Presently a noise distracted him, a thin cry nearby which was as unlike any of the shipboard sounds as the cry of a gull in a bear pit; and when he turned, seeking the strange interruption, it was to see Manina, the Malay woman, standing at the entrance to the cabin ladder, with the child tightly clasped in her arms.
‘Is he hurt?’ Richard called out, anxiously.
Manina shook her head, cradling the boy who still whimpered. ‘He woke suddenly,’ she answered. ‘It was the noise.’ She looked about her, alarmed by the bustle and the strange angle of the deck; her wizened face was pinched by fear till it seemed like a shrunken nut. ‘What has happened?’
‘It is nothing,’ answered Richard. ‘We touched on a rock … Stay here on deck, and look to the boy.’ Coming closer, he fondled his son, who was silent now, looking about him with bright sharp eyes. It was only the sudden waking which had made him cry. ‘Stay where you are,’ he commanded again, ‘till we see what has to be done.’
Henty, the carpenter, appeared now at the head of the ladder, blinking at the light. He carried a heavy caulking mallet and some strands of flax in his hand. As he approached, his bare feet left gleaming footmarks on the deck, and his legs were wet to mid-thigh.

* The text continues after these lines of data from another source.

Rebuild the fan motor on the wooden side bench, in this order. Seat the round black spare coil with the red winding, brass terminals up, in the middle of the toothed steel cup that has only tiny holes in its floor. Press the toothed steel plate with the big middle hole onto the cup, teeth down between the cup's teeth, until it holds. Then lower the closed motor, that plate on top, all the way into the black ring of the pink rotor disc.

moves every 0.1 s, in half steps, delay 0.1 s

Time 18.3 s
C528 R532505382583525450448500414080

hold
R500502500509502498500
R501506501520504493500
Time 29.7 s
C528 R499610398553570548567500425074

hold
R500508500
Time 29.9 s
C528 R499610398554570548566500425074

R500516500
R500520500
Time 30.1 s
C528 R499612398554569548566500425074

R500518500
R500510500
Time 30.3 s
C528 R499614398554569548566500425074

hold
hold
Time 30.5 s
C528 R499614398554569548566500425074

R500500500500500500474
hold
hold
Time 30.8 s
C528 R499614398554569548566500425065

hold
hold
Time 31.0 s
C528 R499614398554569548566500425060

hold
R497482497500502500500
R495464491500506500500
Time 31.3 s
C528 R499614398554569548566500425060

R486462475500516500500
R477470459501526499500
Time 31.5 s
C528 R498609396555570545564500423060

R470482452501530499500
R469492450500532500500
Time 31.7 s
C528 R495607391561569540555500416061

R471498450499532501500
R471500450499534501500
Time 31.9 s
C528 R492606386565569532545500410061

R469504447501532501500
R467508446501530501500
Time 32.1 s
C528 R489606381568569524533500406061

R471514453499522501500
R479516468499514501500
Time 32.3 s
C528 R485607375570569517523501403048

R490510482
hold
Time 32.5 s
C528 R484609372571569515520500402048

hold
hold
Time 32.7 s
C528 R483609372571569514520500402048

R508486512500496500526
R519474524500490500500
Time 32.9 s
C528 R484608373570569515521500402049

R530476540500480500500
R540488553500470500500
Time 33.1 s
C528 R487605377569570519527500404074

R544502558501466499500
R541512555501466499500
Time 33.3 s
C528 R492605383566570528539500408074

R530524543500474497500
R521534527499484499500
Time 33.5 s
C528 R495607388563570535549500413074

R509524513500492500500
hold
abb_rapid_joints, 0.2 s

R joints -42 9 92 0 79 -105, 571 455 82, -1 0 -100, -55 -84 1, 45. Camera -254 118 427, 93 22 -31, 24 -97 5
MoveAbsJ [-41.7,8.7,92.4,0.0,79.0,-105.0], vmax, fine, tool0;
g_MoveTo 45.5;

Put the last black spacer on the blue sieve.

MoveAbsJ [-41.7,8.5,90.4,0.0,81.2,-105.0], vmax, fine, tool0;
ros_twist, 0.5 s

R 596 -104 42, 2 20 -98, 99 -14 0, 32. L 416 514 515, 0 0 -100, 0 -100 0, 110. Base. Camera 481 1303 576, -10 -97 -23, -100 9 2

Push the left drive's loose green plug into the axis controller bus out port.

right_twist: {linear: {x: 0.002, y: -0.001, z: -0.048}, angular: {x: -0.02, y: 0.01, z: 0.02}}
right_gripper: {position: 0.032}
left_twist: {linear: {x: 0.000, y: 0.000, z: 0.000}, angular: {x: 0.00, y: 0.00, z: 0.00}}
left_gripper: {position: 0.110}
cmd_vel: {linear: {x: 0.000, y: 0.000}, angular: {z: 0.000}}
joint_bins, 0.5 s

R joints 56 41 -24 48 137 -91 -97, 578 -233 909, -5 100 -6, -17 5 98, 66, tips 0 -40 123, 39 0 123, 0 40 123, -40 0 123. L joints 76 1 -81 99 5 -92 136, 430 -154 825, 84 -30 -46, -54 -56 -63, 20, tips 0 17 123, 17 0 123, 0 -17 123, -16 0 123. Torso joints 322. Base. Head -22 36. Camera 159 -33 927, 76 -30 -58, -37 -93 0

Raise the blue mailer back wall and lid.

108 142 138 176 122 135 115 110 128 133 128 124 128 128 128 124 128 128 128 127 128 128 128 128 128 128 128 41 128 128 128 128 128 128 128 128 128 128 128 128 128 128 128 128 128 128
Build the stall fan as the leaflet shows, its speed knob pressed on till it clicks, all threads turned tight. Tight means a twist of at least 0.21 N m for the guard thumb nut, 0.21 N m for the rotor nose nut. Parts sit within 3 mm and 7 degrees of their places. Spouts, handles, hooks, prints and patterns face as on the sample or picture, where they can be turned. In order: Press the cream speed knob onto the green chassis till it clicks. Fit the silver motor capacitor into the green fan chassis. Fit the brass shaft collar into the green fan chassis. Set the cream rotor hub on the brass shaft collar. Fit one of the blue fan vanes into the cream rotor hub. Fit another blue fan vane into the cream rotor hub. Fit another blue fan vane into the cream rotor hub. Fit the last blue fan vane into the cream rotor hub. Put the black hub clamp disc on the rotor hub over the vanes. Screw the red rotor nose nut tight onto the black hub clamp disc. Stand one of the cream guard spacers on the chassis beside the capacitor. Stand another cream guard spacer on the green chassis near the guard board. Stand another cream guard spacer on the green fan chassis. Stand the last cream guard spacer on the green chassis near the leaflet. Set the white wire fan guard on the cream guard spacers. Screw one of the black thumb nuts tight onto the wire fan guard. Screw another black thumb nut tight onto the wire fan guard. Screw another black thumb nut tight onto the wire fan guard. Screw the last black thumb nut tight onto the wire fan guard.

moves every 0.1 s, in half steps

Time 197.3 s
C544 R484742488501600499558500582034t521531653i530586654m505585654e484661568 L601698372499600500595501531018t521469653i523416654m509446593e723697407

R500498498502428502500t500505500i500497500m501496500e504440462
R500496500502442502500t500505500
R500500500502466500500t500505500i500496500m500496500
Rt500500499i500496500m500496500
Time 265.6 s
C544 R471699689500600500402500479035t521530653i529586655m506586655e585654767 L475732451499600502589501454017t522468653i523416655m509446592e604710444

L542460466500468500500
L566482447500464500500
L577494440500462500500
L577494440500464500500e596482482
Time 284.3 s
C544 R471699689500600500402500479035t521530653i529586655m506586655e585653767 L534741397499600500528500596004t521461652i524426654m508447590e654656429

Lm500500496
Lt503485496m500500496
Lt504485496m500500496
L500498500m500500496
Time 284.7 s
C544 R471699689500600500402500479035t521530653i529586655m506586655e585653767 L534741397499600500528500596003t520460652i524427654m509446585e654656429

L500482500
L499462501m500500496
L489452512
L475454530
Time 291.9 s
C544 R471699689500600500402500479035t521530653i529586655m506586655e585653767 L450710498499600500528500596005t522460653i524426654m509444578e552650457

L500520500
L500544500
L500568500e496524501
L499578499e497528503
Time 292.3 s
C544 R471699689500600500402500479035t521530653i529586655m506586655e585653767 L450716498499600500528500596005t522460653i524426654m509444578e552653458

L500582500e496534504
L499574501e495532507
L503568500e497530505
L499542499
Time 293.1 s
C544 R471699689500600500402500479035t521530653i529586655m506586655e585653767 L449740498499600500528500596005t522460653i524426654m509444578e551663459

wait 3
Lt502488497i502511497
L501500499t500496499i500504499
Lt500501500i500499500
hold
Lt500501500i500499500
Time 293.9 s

‘We are holed,’ he said, matter-of-factly. In all the years on board, Richard had never yet seen him shaken or taken aback, and the moment of crisis had not dismayed him now. He might have been reporting a splinter in his thumb. ‘Close to the keel, on the starboard side. Six frames back, level with the foremast.’
‘How badly?’
Henty spread his hands, as a man telling the size of a fish to a friend. ‘A foot, maybe. I’ve plugged the worst of it with sailcloth and tallow. But there’s four or five planks started, and two feet of water already. You must man the pumps, before it gains any more hold.’
‘Can we stay afloat, d’you reckon?’
‘Aye, if it gets no worse. But there’ll be more planks opening up, if we stay like this on the reef. You can feel how she’s working, all the time.’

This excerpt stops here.